Diffs for revision bumps
Suppose you are making a new revision of the
app-foo/bar package—you are removing
app-foo/bar-1.0.0 and replacing it with the new revision
app-foo/bar-1.0.0-r1. In that case, git (by default) sees two changes: removal of the file
bar-1.0.0.ebuild and addition of the file
bar-1.0.0-r1.ebuild. If you attempt to view your changes with
git diff or
git show, you'll get a useless diff containing the entirety of both files.

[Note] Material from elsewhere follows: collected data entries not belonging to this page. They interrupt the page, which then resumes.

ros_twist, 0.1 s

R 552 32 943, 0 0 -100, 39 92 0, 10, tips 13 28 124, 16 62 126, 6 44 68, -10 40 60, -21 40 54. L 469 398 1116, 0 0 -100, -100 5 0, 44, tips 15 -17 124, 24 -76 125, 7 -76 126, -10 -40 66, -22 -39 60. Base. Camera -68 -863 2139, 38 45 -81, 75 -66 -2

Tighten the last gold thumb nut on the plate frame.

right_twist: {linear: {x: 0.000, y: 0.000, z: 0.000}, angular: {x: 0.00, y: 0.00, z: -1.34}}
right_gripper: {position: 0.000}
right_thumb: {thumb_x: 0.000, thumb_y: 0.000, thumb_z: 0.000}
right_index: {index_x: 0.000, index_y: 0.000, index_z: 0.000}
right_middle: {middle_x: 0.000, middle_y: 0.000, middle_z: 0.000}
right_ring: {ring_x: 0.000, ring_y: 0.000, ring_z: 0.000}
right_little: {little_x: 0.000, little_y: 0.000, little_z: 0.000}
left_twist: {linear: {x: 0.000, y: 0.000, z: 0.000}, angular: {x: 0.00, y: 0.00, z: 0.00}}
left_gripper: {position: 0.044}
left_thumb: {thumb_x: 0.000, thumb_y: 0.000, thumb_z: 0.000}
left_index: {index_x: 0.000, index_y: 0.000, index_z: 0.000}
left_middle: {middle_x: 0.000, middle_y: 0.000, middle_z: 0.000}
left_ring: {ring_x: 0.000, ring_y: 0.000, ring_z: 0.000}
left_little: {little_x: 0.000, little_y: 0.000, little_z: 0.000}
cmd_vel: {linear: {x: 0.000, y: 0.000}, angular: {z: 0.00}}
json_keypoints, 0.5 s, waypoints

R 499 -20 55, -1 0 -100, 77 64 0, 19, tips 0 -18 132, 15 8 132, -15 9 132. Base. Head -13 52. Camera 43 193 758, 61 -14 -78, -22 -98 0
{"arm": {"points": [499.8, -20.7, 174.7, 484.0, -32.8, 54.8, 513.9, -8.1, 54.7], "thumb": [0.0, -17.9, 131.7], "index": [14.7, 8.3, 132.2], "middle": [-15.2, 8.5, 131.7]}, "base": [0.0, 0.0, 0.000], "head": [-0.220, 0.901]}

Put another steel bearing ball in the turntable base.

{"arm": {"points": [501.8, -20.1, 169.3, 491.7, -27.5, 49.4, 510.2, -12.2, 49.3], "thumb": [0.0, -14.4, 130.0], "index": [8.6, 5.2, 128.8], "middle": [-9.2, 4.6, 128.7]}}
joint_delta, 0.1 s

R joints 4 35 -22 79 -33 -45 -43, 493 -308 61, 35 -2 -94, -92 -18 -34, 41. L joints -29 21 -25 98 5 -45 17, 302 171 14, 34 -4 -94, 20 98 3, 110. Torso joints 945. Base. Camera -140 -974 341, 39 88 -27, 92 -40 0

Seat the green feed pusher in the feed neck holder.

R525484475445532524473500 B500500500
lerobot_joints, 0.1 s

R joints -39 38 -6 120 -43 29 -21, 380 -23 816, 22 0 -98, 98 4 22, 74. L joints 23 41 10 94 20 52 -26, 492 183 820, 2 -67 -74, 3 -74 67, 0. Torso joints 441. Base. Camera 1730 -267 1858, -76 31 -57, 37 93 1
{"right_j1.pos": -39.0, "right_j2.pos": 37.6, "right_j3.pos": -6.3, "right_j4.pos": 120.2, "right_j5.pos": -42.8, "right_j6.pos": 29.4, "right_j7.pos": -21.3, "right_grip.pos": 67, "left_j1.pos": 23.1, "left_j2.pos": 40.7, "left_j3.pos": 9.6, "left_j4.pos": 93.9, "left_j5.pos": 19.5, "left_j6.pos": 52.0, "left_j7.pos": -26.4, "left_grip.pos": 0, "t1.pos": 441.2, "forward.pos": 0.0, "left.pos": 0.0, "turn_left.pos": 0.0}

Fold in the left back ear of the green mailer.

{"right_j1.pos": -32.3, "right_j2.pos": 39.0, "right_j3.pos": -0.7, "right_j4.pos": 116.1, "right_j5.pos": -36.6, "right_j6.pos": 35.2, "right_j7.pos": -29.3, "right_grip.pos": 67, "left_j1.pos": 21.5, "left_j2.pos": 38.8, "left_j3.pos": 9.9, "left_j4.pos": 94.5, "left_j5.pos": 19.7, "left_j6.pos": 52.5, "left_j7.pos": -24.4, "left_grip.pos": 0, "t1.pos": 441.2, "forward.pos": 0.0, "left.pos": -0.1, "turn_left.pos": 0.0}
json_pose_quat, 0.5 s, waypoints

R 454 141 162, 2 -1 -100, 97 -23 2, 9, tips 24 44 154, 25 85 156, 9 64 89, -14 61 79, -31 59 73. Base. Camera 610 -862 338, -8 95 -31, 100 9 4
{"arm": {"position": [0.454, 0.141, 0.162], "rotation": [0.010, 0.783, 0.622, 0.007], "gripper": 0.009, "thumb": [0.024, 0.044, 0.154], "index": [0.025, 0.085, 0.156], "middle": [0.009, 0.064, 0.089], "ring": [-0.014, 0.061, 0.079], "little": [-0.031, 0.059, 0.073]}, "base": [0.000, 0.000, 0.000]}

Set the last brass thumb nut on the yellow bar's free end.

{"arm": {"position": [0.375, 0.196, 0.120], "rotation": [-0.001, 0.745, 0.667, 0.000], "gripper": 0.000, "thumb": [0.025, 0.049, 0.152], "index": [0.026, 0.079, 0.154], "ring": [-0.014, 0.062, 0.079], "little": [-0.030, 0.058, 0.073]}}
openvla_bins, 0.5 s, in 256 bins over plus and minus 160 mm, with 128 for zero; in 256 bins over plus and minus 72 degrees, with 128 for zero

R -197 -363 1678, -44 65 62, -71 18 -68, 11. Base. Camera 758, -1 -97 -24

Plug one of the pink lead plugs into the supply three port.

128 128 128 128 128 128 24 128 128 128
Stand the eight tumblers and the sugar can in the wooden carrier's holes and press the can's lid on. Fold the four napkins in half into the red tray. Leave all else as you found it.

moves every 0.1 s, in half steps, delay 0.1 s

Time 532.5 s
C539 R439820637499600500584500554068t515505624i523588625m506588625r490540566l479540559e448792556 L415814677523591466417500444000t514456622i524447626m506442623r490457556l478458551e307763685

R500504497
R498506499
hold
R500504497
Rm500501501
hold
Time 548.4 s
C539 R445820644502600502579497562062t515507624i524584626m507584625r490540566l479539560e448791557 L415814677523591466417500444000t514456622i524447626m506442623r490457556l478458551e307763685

Git can be coerced into showing you the diff between the old and new revisions even though they live in separate files. The following command-line options specify how hard git should try to find files that have been copied or renamed:
git diff --find-renames --find-copies --find-copies-harder
In the common case, searching for renames is enough. You can make that behavior the default easily:
git config --local diff.renames true
Using the gentoo git checkout as your local tree
If you want to use your git development checkout as your local tree, you have to do two things:
- make sure the directory has the correct access rights
- generate/get metadata-cache, dtd, glsa, herds.xml and news yourself
For the latter, there are example hooks for portage and paludis. You should probably skip the files /etc/portage/repos.conf/gentoo.conf and /etc/paludis/repositories/gentoo.conf respectively, so that portage/paludis doesn't mess up your checkout (as in: disable auto-sync).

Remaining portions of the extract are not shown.